070 Shake’s tormented, cathartic mix of rap and R&B was an exciting anomaly in 2020, when a pair of star-turn visitor options on GOOD Music albums led to her putting debut, Modus Vivendi. Two years later, Shake’s despairing, rafters-reaching voice nonetheless holds the identical weight, nevertheless it’s accrued a extra delicate context. On You Can’t Kill Me, her second album, the New Jersey singer-songwriter retains her fashion whereas additionally reining it in, recentering the push-and-pull of romantic anguish that lives on the coronary heart of her music by way of a extra muted supply. Right here, her sound is filled with keening synths, electrical guitars, and heavy drum beats, furnished by co-executive producer and common collaborator Dave Hamelin. Even Shake’s supply is extra measured on You Can’t Kill Me, as she reaches for mumbled melodies slightly than shout-along choruses, however her woozy, plaintive songwriting doesn’t lose its intoxicating contact.
You Can’t Kill Me is at its finest when it presents stunning, welcome wrinkles to Shake’s sound. “Vibrations” opens with over a minute of echoing, ambient vocal experimentation earlier than pivoting into triumphant, head-nodding rap-pop; “Blue Velvet” coasts on breezy, bossa nova strings and hand percussion, a deviation in fashion that Shake makes use of for a tormented ballad a couple of lover’s gown. On the sultry “Physique,” a co-production between Dave Sitek and Mike Dean, Héloïse Letissier of Christine and the Queens presents a punchy counterbalance, matching her low-key vocals with Shake’s to evoke the pangs of bodily attraction. But she not often stays in a contented state of mind for lengthy earlier than the eventual spiral. “I wished your physique,” Shake insists in a frayed, last-ditch plea, “nevertheless it got here together with your soul.”

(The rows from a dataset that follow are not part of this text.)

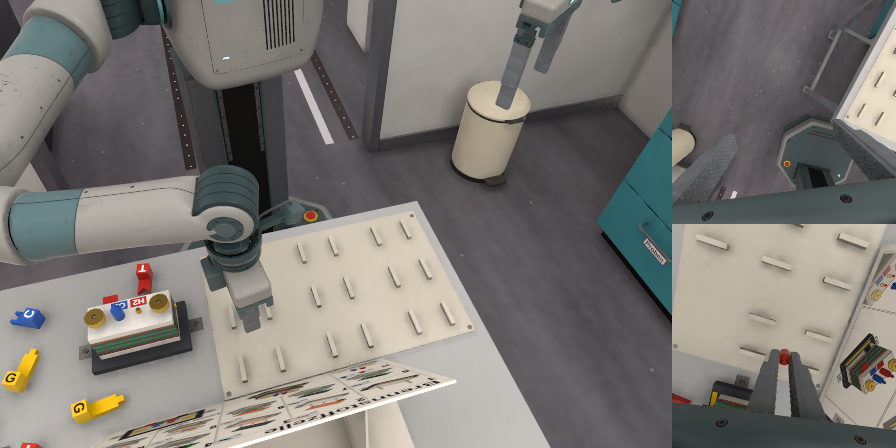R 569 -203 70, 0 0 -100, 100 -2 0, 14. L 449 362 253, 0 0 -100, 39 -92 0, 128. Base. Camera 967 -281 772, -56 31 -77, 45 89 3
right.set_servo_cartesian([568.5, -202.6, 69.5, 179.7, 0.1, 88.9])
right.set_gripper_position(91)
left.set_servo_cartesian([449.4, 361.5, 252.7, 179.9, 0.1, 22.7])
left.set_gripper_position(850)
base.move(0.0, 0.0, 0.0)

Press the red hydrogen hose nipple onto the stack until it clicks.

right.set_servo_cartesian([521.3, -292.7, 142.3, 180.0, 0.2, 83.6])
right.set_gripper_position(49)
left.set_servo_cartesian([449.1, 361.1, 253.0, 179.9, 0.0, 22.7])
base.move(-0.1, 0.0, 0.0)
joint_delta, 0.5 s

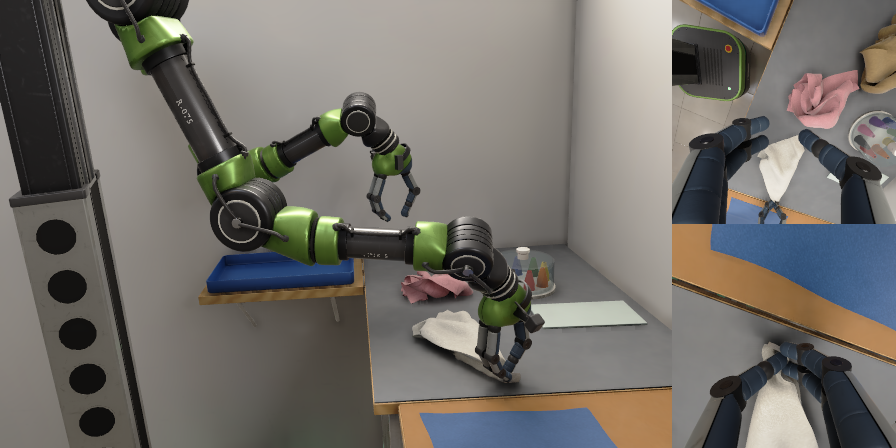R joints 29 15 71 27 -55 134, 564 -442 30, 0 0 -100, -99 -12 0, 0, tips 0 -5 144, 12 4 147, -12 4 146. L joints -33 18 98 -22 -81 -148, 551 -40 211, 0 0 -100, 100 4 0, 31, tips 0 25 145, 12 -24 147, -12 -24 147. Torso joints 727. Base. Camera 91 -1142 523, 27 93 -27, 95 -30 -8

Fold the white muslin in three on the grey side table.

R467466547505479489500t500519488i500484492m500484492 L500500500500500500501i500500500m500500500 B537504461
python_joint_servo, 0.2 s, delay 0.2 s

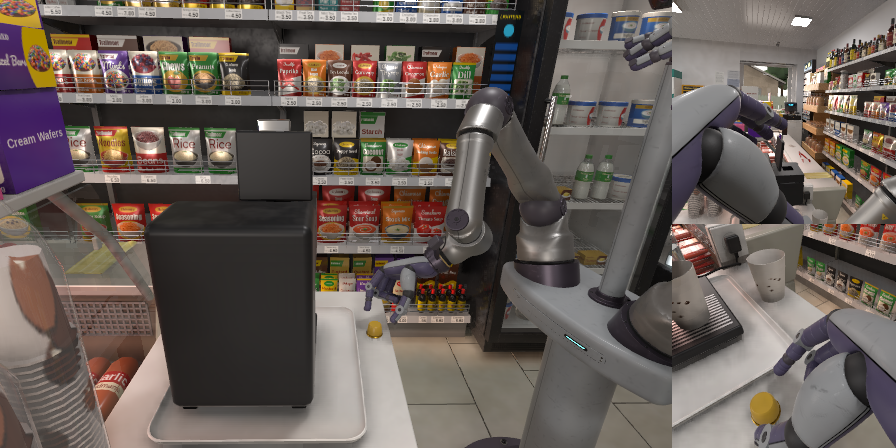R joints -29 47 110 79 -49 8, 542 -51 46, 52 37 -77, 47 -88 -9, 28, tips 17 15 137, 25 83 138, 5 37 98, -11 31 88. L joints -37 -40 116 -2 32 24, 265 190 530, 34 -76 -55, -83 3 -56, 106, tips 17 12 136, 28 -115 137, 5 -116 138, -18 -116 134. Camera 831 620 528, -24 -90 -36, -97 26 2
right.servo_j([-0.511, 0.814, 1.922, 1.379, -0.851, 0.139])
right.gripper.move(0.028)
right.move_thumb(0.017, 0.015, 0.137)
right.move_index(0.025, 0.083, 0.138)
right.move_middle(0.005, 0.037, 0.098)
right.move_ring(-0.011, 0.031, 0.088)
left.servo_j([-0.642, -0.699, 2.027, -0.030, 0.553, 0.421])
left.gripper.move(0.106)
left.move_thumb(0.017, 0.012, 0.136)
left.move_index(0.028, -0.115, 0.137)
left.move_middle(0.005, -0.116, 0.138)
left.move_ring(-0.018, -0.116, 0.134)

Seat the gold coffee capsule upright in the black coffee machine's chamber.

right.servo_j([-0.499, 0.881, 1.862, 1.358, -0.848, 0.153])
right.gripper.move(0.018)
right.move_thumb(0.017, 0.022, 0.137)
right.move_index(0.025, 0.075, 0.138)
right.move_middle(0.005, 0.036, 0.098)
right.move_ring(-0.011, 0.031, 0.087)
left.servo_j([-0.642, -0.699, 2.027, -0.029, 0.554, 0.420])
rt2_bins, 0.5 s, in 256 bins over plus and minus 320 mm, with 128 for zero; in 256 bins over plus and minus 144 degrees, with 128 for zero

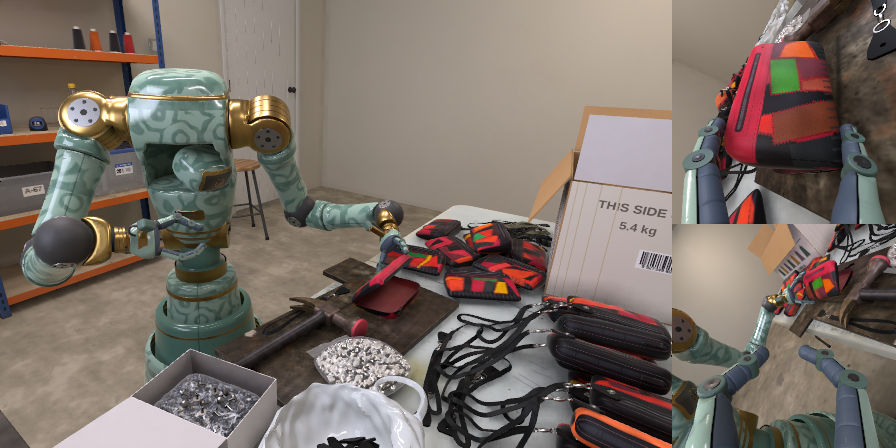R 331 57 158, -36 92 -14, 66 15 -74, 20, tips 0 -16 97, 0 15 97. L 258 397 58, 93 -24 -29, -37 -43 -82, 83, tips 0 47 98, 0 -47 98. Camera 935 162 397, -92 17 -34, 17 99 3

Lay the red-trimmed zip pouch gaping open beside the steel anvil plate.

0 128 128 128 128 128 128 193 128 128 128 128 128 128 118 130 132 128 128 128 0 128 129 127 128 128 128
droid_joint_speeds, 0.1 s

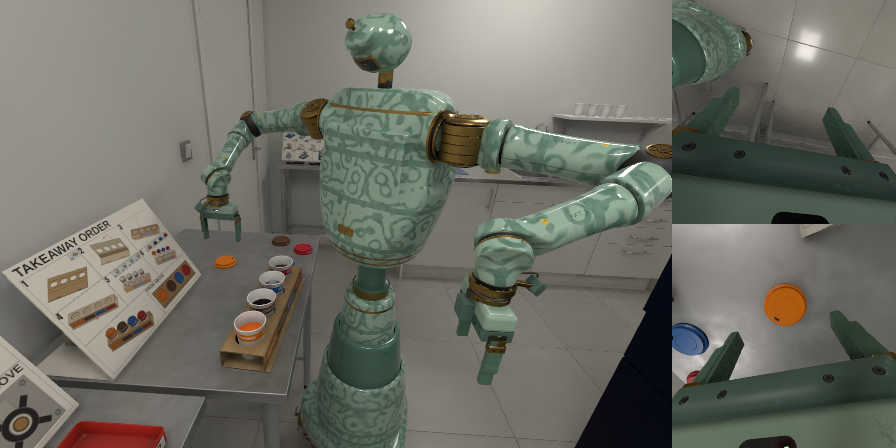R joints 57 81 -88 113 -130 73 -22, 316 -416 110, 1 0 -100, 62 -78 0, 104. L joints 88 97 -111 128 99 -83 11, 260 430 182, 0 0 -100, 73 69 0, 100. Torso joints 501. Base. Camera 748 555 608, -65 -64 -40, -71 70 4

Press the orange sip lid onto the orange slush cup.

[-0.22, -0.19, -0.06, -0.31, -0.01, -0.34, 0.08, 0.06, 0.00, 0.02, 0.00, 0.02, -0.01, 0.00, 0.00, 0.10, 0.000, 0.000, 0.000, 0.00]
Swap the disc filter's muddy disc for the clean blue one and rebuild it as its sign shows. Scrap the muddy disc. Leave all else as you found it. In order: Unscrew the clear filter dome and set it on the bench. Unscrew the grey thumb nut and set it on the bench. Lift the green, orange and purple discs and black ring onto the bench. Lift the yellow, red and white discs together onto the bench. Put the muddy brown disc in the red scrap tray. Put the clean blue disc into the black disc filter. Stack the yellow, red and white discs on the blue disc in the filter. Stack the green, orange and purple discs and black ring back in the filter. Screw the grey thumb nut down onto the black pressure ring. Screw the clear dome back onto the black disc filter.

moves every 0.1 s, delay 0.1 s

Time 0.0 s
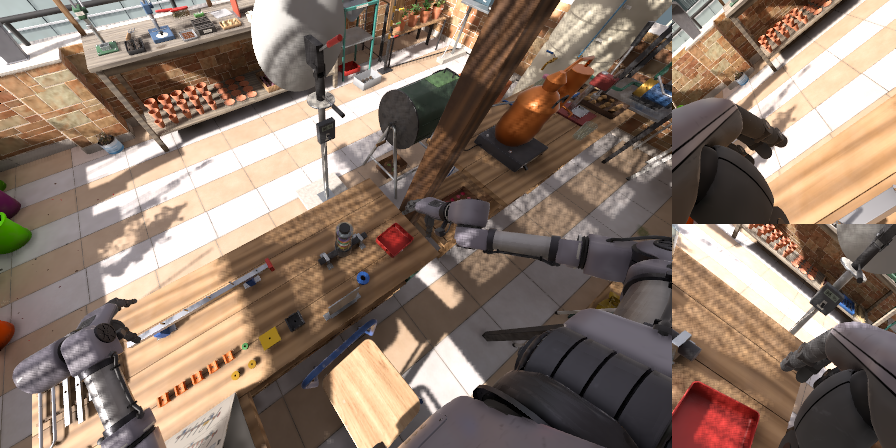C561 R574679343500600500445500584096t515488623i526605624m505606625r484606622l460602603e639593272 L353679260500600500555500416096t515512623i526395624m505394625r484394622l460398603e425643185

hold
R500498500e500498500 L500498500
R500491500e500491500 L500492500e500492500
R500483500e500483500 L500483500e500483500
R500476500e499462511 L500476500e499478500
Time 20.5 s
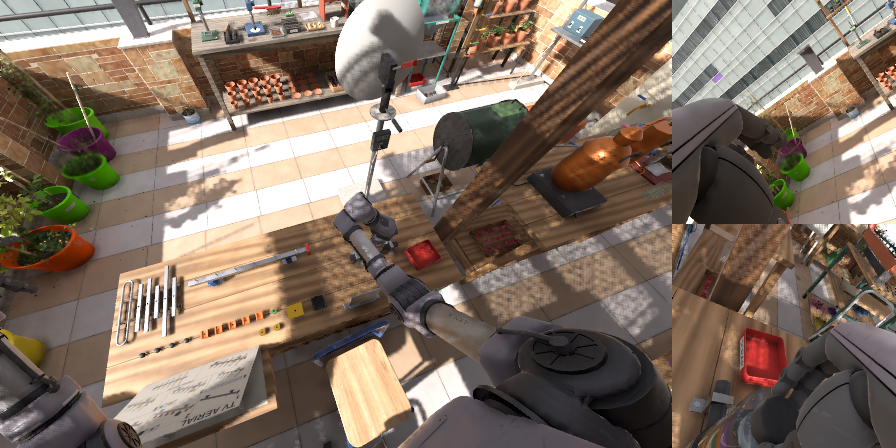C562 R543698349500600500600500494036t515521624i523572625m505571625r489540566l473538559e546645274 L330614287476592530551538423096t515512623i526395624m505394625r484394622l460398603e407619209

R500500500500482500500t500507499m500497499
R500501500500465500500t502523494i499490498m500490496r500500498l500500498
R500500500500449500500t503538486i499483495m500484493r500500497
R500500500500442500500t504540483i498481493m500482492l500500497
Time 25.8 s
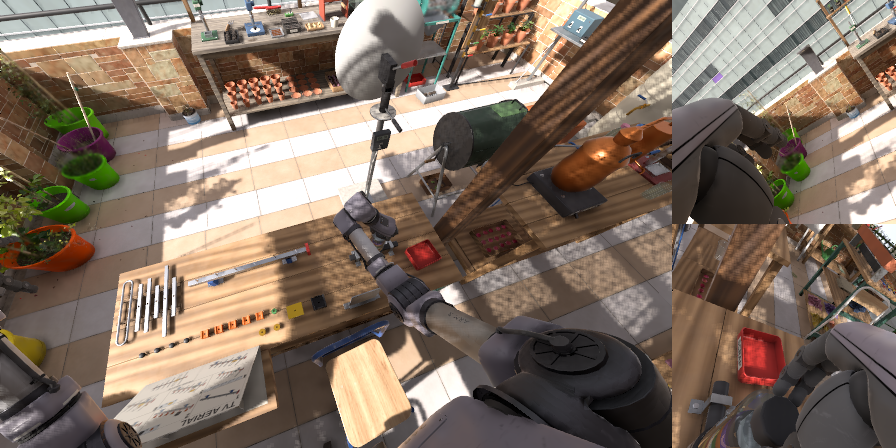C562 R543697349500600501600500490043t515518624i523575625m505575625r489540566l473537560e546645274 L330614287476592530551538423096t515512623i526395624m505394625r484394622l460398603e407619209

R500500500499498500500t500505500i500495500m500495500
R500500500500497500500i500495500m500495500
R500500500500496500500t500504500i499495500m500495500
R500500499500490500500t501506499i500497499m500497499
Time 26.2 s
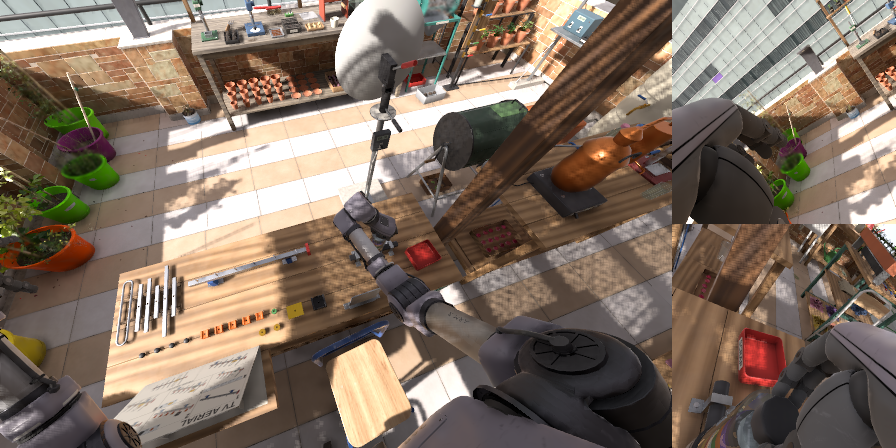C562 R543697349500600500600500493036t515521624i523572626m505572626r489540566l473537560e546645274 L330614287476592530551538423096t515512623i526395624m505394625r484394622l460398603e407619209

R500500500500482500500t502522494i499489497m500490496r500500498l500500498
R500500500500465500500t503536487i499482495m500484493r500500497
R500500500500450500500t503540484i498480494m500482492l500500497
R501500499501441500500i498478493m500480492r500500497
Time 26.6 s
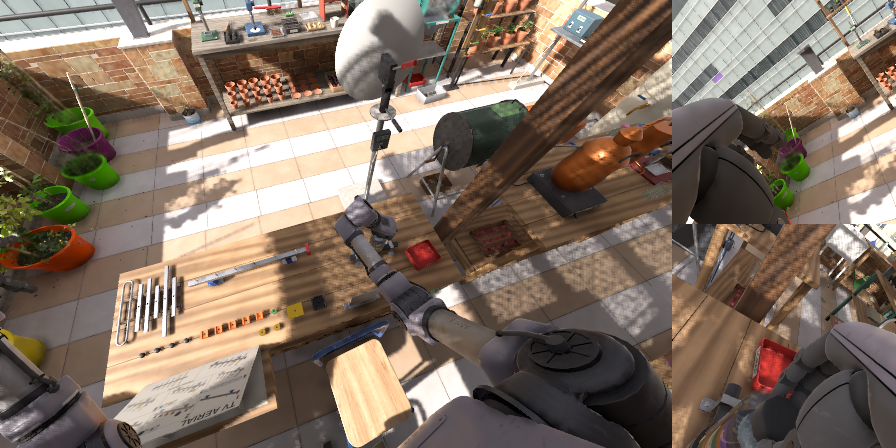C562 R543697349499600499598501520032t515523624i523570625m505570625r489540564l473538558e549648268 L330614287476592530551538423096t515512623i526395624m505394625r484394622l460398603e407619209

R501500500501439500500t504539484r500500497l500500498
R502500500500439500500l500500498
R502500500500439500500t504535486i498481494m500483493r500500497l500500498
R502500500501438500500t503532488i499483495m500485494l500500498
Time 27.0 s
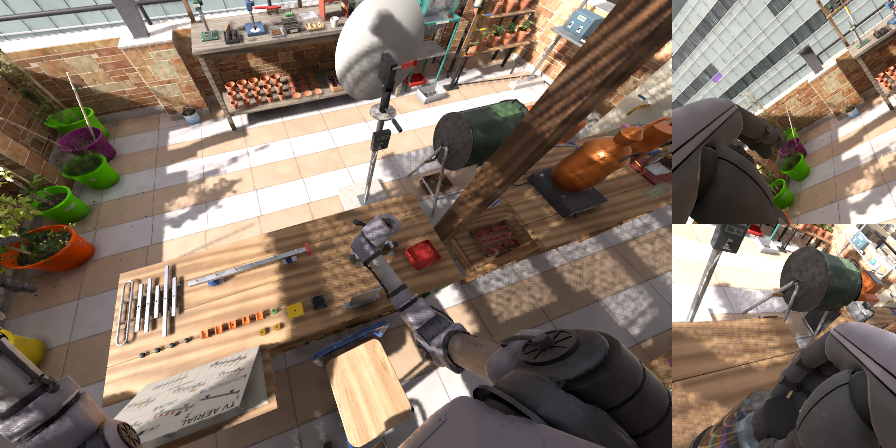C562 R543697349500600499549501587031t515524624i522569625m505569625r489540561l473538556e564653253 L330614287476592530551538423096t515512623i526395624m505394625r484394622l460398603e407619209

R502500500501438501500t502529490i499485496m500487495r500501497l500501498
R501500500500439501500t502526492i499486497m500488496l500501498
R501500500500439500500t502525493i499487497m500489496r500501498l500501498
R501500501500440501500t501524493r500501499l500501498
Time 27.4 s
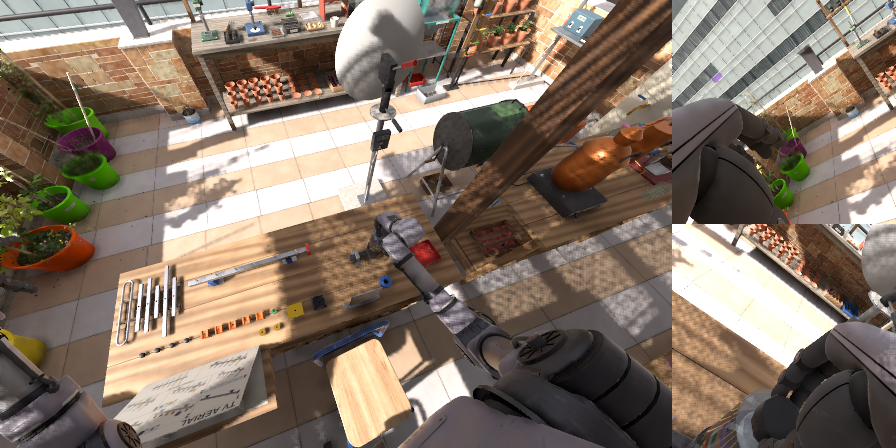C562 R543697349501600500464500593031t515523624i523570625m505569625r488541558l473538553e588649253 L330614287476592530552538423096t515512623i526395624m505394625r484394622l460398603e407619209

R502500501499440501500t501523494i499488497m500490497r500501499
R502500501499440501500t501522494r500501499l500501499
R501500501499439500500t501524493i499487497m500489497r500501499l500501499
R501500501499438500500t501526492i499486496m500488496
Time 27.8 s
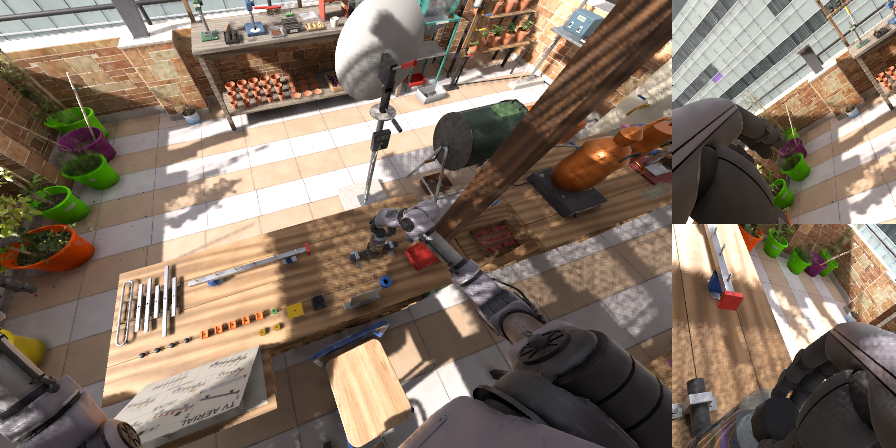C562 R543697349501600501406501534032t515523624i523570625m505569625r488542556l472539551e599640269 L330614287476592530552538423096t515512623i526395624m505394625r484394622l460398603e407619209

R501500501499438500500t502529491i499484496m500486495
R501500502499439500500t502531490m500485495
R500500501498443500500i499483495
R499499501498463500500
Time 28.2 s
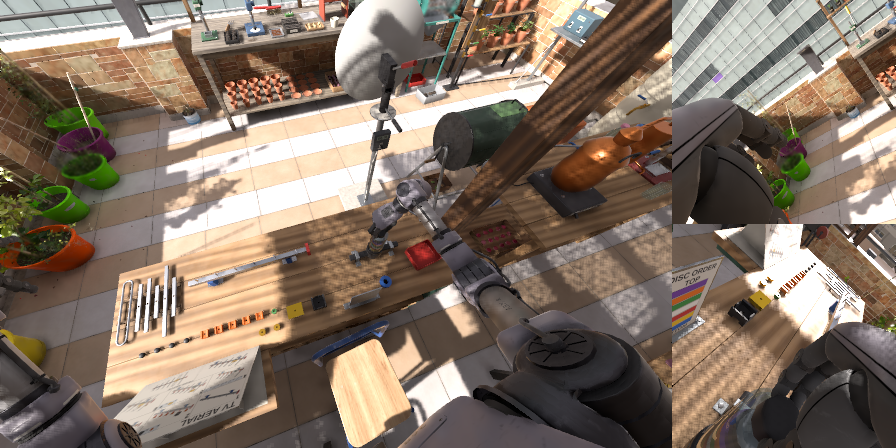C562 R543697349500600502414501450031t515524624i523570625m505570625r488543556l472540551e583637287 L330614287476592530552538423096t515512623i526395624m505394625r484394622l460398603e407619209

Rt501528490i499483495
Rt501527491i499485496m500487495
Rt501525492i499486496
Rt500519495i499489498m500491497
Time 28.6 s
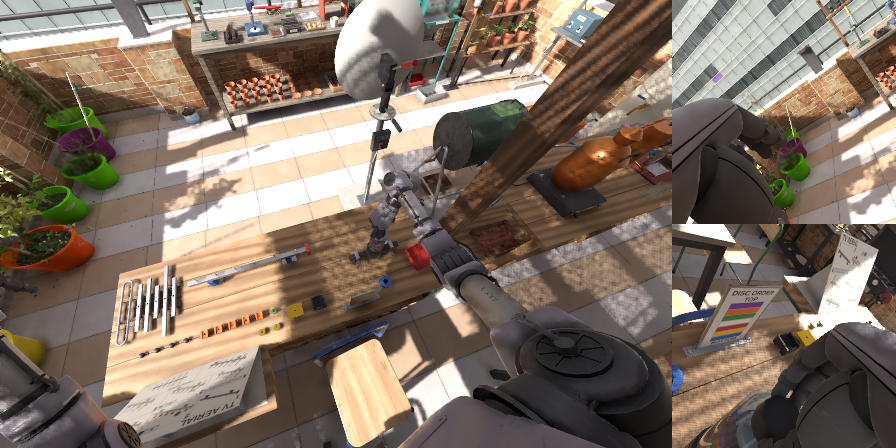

Like Modus Vivendi, many of the lyrics on You Can’t Kill Me concentrate on troublesome heartache and self-reflection, however right here she involves sharper realizations about changing into one other supply of her personal ache. “I wanna drink all night time and keep inside/I believe I been the issue,” she croons on early standout “Invited,” the phrases sparse towards a billowing, delicately plucked melody. The album traces a free arc towards transferring on from a previous flame. By “Vibrations,” a assured Shake is able to wager on herself and attain the opposite facet: “You’ll by no means lead me to the place you need me.”
The contemplation and development takes You Can’t Kill Me just a little deeper than her previous work, however typically the softened vocal supply underscores her weaker songwriting. Songs vacillate between affecting ruminations on romantic confusion and mushy philosophical musings. On the frictionless “Wine and Spirits,” a dirgey ballad about how fame has deteriorated a relationship, she fumbles over repeated clumsy phrasing. “Yin and the yang is greater than only a image,” she trills beneath melodramatic peals of guitar. “Life is ’bout stability, battle and concord.” The koan-like setups frustratingly hinder the album’s extra gripping moments of self-examination.